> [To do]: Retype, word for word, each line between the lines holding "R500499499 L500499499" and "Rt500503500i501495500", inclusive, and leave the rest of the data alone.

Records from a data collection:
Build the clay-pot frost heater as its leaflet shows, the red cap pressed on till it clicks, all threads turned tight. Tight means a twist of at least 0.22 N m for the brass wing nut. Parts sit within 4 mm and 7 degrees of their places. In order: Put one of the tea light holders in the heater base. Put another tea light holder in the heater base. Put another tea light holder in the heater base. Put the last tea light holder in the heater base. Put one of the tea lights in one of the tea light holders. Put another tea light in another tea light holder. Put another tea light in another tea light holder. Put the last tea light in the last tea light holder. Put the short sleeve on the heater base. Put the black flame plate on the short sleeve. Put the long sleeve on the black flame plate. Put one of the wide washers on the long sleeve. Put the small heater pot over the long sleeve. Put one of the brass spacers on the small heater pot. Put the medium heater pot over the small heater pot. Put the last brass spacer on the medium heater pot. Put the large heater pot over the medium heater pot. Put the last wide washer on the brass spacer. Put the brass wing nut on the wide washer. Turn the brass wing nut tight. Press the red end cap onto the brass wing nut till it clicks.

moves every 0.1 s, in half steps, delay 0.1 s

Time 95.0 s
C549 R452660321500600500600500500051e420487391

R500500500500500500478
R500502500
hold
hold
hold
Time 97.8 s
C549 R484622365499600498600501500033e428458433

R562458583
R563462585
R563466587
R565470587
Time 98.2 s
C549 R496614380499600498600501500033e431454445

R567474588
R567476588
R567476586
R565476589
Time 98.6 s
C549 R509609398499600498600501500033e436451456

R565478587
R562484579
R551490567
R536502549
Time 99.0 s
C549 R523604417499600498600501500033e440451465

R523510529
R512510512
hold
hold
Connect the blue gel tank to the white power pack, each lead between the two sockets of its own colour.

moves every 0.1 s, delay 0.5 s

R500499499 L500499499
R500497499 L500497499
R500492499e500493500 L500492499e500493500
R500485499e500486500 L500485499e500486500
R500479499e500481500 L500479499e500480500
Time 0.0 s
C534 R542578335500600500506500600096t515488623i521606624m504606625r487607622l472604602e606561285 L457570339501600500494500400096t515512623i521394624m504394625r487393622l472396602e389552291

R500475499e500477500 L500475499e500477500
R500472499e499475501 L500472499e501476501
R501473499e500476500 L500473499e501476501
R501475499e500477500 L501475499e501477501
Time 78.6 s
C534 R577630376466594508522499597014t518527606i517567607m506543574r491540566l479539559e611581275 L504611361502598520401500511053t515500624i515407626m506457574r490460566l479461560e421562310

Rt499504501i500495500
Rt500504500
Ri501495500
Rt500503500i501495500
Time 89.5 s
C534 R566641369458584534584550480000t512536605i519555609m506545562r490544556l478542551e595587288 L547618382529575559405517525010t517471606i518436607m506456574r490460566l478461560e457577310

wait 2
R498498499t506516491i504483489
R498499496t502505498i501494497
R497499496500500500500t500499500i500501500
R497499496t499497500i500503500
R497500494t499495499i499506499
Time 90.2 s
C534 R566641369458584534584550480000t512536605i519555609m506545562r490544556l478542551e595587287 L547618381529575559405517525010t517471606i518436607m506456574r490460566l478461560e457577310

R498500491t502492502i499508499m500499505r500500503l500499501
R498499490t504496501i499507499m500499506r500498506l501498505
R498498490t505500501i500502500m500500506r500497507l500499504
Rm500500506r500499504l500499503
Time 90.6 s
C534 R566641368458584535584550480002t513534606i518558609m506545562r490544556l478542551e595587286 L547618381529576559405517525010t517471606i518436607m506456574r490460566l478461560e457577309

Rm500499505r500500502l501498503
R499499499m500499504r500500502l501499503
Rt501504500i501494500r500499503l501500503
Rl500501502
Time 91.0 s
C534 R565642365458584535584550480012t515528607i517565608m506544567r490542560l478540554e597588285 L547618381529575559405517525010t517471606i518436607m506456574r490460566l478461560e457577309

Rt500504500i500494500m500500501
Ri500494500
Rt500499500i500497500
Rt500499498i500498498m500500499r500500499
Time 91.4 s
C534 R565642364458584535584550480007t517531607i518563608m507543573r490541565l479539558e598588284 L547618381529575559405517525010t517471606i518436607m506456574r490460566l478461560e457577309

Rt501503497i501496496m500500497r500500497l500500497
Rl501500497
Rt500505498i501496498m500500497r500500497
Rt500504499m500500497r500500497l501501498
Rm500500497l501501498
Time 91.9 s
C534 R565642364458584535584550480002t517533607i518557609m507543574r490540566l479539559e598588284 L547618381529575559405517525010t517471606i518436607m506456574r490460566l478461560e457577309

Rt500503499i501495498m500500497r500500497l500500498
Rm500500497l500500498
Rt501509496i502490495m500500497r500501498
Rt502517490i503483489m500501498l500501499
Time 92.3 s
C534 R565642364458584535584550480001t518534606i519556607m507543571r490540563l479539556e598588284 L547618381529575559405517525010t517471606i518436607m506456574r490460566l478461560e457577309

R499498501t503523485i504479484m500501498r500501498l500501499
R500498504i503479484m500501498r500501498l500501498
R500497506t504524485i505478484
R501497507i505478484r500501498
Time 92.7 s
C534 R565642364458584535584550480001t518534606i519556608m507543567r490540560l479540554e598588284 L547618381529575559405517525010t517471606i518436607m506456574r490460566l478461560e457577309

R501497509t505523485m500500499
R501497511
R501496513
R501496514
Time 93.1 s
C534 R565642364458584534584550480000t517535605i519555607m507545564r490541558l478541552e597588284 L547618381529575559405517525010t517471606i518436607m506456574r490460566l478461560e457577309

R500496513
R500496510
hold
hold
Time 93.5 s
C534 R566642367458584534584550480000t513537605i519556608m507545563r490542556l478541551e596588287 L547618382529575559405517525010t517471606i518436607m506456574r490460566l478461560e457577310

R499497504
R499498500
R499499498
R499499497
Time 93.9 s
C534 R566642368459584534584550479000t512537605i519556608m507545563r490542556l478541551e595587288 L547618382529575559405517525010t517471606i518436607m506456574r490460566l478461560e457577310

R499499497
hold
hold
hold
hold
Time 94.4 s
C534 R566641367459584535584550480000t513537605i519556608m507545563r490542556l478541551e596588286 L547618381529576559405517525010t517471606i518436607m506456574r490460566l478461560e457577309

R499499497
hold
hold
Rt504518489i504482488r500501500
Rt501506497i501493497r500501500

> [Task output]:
R500499499 L500499499
R500497499 L500497499
R500492499e500493500 L500492499e500493500
R500485499e500486500 L500485499e500486500
R500479499e500481500 L500479499e500480500
Time 0.0 s
C534 R542578335500600500506500600096t515488623i521606624m504606625r487607622l472604602e606561285 L457570339501600500494500400096t515512623i521394624m504394625r487393622l472396602e389552291

R500475499e500477500 L500475499e500477500
R500472499e499475501 L500472499e501476501
R501473499e500476500 L500473499e501476501
R501475499e500477500 L501475499e501477501
Time 78.6 s
C534 R577630376466594508522499597014t518527606i517567607m506543574r491540566l479539559e611581275 L504611361502598520401500511053t515500624i515407626m506457574r490460566l479461560e421562310

Rt499504501i500495500
Rt500504500
Ri501495500
Rt500503500i501495500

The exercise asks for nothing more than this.